API: Compute zoneOperations.get, Compute instances.get

The operation for the stop is polled until complete. Then, the instance is specifically called using the get API, and the status field compared. If the status is not "RUNNING", then the experiment is still in progress. If the get call returns an HTTP 404, the instance no longer exists and the experiment is considered failed.

Self Healing

API: Compute instances.start

The start API is called to self-heal the instance after the experiment duration.

Reset Instance

Instances that are not part of instance groups can be reset. The VM is restarted, and temporarily unavailable. If the startup sequence is extensive, it may result in full application stack issues.

Mechanism

API: Compute instances.reset

The reset API is called against the instance.

Health Check

API: Compute zoneOperations.get, Compute instances.get

The operation for the stop is polled until complete.
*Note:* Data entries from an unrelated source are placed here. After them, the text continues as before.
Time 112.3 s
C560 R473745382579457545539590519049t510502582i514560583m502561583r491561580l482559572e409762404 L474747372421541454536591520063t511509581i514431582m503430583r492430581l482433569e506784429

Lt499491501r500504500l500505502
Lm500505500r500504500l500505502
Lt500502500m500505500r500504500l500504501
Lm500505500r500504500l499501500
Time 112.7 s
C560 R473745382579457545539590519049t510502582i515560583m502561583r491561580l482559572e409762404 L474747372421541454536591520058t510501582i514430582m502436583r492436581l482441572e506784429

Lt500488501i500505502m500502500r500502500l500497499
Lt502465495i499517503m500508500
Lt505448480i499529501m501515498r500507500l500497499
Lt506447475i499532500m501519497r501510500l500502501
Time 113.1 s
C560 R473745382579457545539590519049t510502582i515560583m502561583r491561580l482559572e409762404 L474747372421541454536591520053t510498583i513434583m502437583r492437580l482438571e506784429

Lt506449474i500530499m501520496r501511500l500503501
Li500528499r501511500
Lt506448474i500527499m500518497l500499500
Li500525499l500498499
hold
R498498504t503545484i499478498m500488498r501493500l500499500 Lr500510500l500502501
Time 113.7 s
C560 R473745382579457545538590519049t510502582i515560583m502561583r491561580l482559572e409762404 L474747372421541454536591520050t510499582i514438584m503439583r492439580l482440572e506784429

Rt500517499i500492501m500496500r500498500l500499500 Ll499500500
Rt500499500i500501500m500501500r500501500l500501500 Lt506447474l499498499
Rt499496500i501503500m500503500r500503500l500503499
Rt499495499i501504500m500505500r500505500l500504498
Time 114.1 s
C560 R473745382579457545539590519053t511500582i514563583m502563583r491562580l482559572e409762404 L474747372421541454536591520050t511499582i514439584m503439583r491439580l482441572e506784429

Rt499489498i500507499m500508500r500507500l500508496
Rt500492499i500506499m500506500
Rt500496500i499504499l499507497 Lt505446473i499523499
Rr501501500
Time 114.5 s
Then, the instance is specifically called using the get API, and the status field compared. If the status is not "RUNNING", then the experiment is still in progress. If the get call returns an HTTP 404, the instance no longer exists and the experiment is considered failed.

Self Healing

API: Compute instances.start

The start API is called to self-heal the instance after the experiment duration.
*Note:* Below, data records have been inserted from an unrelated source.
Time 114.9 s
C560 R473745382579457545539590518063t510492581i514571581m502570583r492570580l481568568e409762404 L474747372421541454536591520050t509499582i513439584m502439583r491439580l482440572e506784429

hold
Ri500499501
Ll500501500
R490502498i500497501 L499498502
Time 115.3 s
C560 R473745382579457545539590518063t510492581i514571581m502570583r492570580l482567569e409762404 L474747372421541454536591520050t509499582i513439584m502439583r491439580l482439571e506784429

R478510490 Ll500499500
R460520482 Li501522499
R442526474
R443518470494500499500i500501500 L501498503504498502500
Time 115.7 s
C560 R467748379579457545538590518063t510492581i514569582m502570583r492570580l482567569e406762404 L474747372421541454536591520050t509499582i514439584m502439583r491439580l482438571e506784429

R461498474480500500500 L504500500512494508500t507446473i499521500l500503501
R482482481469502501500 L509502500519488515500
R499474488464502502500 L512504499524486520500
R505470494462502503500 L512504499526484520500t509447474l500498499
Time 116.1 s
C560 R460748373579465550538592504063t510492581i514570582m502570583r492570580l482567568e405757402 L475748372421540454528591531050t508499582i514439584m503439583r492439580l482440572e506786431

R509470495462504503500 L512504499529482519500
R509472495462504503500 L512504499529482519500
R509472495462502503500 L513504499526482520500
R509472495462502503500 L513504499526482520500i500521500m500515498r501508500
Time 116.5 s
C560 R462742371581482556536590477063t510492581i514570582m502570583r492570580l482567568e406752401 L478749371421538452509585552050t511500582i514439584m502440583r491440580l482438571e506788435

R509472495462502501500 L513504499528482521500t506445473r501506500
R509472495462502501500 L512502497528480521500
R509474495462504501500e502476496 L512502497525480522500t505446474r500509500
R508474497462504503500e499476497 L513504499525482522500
Recreate Instance in Instance Group

Recreating an instance that is part of an instance group replaces and reinitializes a VM. This operation is similar to how Google Cloud will heal an instance that is failing health checks. This experiment may find errors in how an instance group behaves when it is below capacity by one instance, or issues with rolling out an old image after an update in opportunistic mode has started.

Mechanism

API: Compute instanceGroupManagers.recreateInstances

The recreateInstances API is called against the managed instance group, passing the specific instance as a parameter.

Health Check

API: Compute zoneOperations.get, Compute instanceGroup.get, Compute instanceGroupManager.get, Compute regionInstanceGroup.get, Compute regionInstanceGroupManager.get

The operation status is called and checked. If the operation is completed, additionally the instance group size and target size are called via the (region)InstanceGroup and associated Manager API's. If the target and actual size are equal, then the instance group manager has properly resolved the capacity.

Self Healing

Because this is an entirely cloud managed operation, Self Healing is not possible. Once the operation has been started, it cannot be stopped.

Finalization

After the experiment is finished, Chaos Engine will perform a Compute instances.get operation against the specific instance name it experimented upon. While most other metadata will remain the same, the new version of the instance will have a new unique identifier that needs to be updated locally for future experiments.

Remove Firewall Tags from Instance

Removing firewall tags from an instance will block the flow of traffic into the instance. This can simulate a network availability issue for the one specific instance. This experiment is only applicable to instances that are not part of instance groups.

Mechanism

API: Compute instances.get, Compute instances.setTags

The latest tags and their fingerprint are fetched using the Compute instances.get API. The fingerprint is used along with an empty set of tags in the Compute instances.setTags API.

Health Check

API: Compute zoneOperations.get, Compute instances.get

The operation status from the original setTags operation is checked. If the operation is completed, the instance data is retrieved and the contents of the tags are compared. If the original tags that were fetched during the experiment startup match the current tags, the experiment is considered complete. Tag order is irrelevant in this comparison.

Self Healing

API: Compute instances.get, Compute instances.setTags

The new tag fingerprint is retrieved using Compute instances.get, and the original tags from setup are pushed back using Compute instances.setTags.